Raw, Cleaned, and Analysis-Ready Datasets
7.2 Raw, Cleaned, and Analysis-Ready Datasets
Reading 1
3 / 8
7.2 Raw, Cleaned, and Analysis-Ready Datasets
A common mistake in research projects is to treat any exported spreadsheet as the dataset. In practice, a study may have several legitimate data states. The raw export is the dataset as received from the electronic data capture system or external source. The cleaned dataset is the dataset after data quality issues have been resolved according to the study process. The analysis-ready dataset is a structured dataset prepared for a specific statistical or reporting purpose. These states should not be confused.
The raw dataset is the starting point. It should be preserved because it provides the evidence of what was exported at a particular time. If a script produces an unexpected result, the team can return to the raw file and rerun the workflow. If a cleaning decision is questioned, the team can compare raw and derived outputs. If a new rule is added, the workflow can be rerun without relying on a manually edited spreadsheet.
The cleaned dataset is not necessarily a separate file created by manually editing values.

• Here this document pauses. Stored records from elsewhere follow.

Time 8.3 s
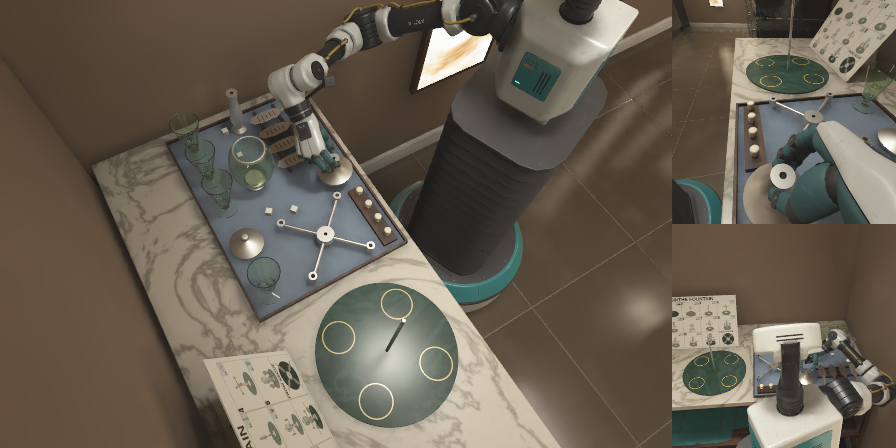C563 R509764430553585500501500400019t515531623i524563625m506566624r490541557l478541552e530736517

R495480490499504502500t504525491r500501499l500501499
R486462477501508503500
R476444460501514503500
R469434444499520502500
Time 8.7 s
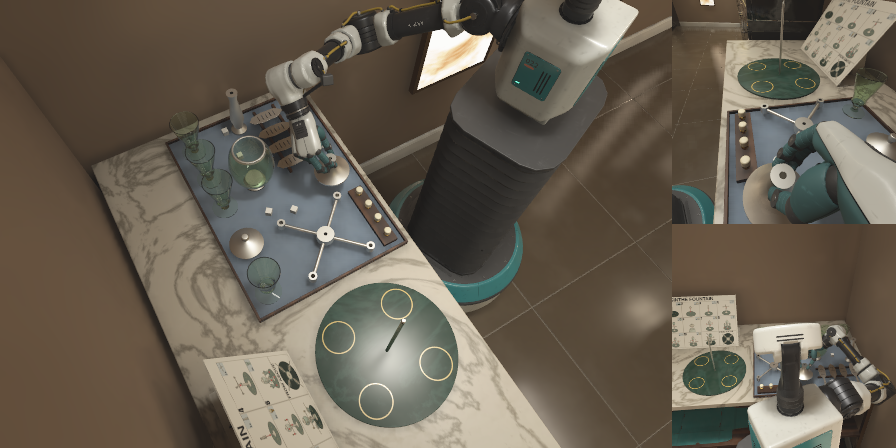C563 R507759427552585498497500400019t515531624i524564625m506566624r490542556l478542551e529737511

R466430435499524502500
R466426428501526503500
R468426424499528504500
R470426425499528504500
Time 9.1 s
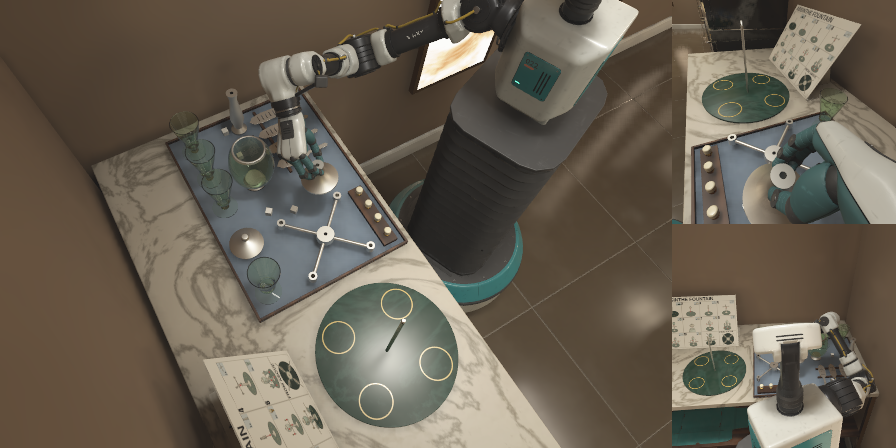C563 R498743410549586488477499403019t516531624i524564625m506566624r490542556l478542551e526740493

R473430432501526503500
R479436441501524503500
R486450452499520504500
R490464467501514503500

In many good workflows, the cleaned dataset is generated from the current database export after queries have been resolved in the source system. For example, if R identifies that participant `P023` has a discharge date before admission date, the data manager raises a query in REDCap. The site reviews the source record, corrects the discharge date in REDCap, and the correction is captured in the REDCap audit trail. The next export then contains the corrected value. R is rerun and the flag disappears. This workflow preserves the source system as the authoritative data location.
The analysis-ready dataset may differ from the cleaned database export because analysis often requires specific structures. A statistician may need one row per participant, one row per visit, or one row per participant per laboratory test. Variables may need labels, factor levels, censoring indicators, or endpoint derivations. Some administrative fields may be removed. Some derived variables may be created. The analysis-ready dataset should be produced by documented scripts, and its derivations should be described in the statistical analysis plan, data management plan, or analysis dataset specification.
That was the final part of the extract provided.